Белинский доказал, что Кукольник истории не знает, действительных сил, приведших к падению монархии во Франции, не видит и вообще путает историю со сказками «Тысяча и одна ночь». Тут петербургский Шекспир – Кукольник ни в чем не уступит московскому Вальтеру Скотту – Загоскину. Цель у писателей охранительного направления всегда и везде одна. Да и в средствах они не очень отличаются друг от друга.

…Сейте гром
Решетом!..
Поспешите, поспешите,
Духи тьмы!..

Белинский не удержался, чтобы не привести эту галиматью в театральном обзоре все в той же мартовской книжке «Отечественных записок».

И вот вам, читатели, «Русский театр в Петербурге». На столичной сцене идут переделки рыночных французских романов, сюда тащат пьесы, взятые с задворок итальянской литературы, здесь шьют и перекраивают на потребу дня всякую ветошь отечественные драмоделы. В храме российской Мельпомены по-прежнему потчуют жизнью, вывороченною наизнанку.

Почему же это так? – задумается читатель. В самом деле: почему проповедует с университетской кафедры педант и доносчик Шевырев? Почему бесстыдно лгут в словесности загоскины и кукольники?

А Виссарион Белинский уже приглашает читателей журнала познакомиться с молодым поэтом Аполлоном Майковым. Особенно отметил критик стихотворения Майкова, овеянные думами о современной жизни.

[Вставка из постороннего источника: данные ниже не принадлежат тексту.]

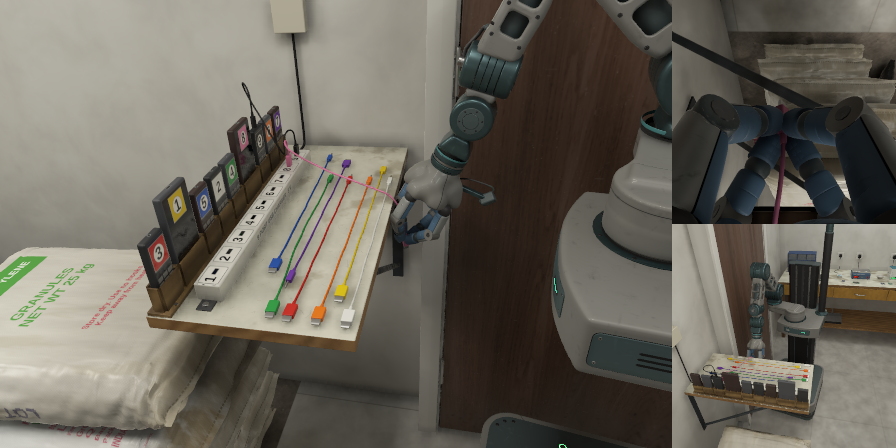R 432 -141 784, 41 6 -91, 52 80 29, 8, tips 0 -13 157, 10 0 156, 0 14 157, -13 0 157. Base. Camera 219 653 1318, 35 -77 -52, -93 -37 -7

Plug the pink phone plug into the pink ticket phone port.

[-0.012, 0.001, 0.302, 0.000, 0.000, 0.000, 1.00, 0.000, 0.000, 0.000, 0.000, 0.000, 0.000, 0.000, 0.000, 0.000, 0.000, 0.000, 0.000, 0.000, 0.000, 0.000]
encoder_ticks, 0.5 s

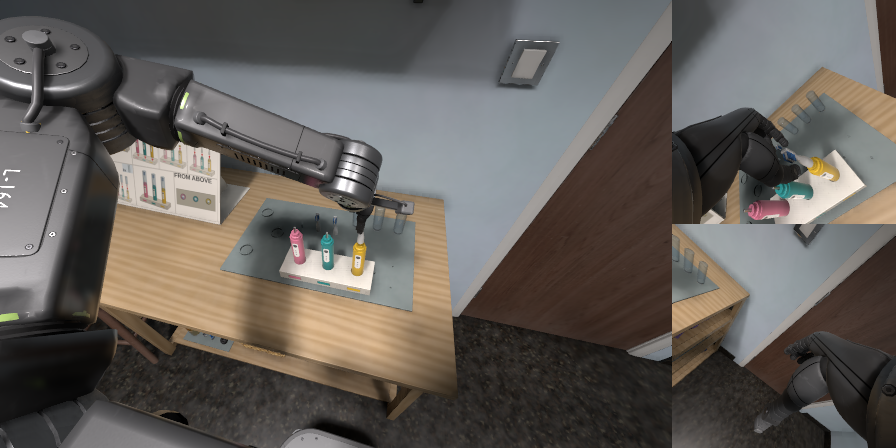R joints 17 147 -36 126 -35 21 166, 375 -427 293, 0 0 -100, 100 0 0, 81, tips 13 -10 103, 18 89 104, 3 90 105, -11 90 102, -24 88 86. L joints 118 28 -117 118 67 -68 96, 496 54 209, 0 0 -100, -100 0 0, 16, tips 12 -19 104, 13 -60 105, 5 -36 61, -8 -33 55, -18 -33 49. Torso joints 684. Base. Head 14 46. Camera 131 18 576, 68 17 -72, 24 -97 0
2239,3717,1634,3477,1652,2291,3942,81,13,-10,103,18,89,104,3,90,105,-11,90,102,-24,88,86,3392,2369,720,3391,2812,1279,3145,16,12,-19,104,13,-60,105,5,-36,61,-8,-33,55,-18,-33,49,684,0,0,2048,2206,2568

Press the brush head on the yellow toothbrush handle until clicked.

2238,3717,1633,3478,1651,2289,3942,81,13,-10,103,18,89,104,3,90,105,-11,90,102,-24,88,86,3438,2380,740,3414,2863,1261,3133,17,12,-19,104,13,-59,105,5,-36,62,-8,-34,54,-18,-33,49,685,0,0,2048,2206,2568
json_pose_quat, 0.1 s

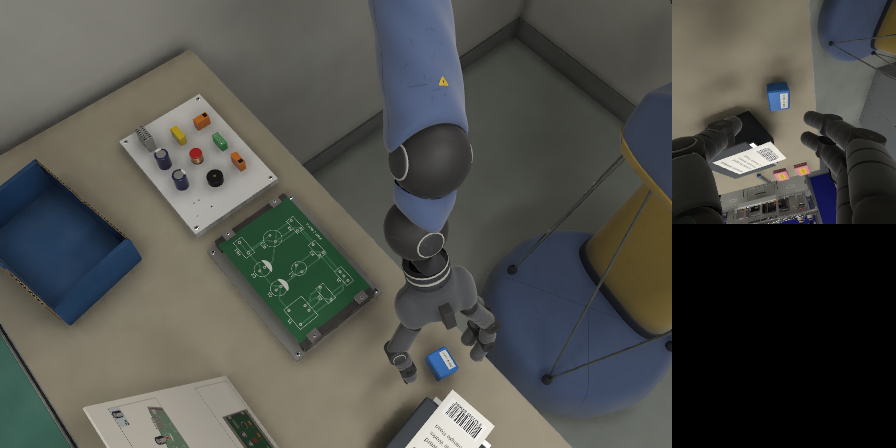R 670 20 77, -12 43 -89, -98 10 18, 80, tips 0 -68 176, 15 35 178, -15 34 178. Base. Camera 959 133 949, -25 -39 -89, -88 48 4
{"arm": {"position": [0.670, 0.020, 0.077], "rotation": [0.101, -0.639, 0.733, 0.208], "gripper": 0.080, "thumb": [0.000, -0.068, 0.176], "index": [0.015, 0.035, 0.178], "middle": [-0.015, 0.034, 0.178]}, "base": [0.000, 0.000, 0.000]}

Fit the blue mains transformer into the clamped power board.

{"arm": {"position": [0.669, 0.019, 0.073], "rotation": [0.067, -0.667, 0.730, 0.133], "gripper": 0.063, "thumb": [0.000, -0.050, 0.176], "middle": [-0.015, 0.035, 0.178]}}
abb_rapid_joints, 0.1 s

«Время рифмованных побрякушек прошло невозвратно, – пишет критик: – требуются глубокие чувства и идеи, выраженные в художественной форме…»

Именно для того, чтобы отвлечь внимание читателей от глубоких идей, рожденных временем, благонамеренные писатели будут поставлять свои побрякушки и в прозе и в стихах. Но отсюда и вытекает святой долг истинного поэта: он должен быть врачом, открывающим общие боли и скорби и поэтическим воспроизведением исцеляющим их.

Общие боли и скорби! Это язвы рабства и самовластия. Нет возможности сказать яснее в подцензурной статье…

Свежую книжку «Отечественных записок» нарасхват берут в столичных кофейнях. «Отечественные записки» идут теперь и в такие города, где еще только учатся читать журналы. Теперь и захолустный почтмейстер знает: молодые учителя и чиновники из образованных начинают наведываться на почту задолго до получения очередного номера «Отечественных записок», а получив, тотчас открывают отдел критики: о чем пишет ныне господин Белинский? И подписи его нет под статьей, а имя автора угадывают безошибочно.

Долго смотрит вслед нетерпеливому подписчику старик почтмейстер. Дался им этот Белинский! Какая должность назначена ему в Санкт-Петербурге?

А журнальная книжка уже пошла по рукам. Статьи Белинского обладают удивительным свойством: каждому читателю кажется, что автор говорит именно с ним.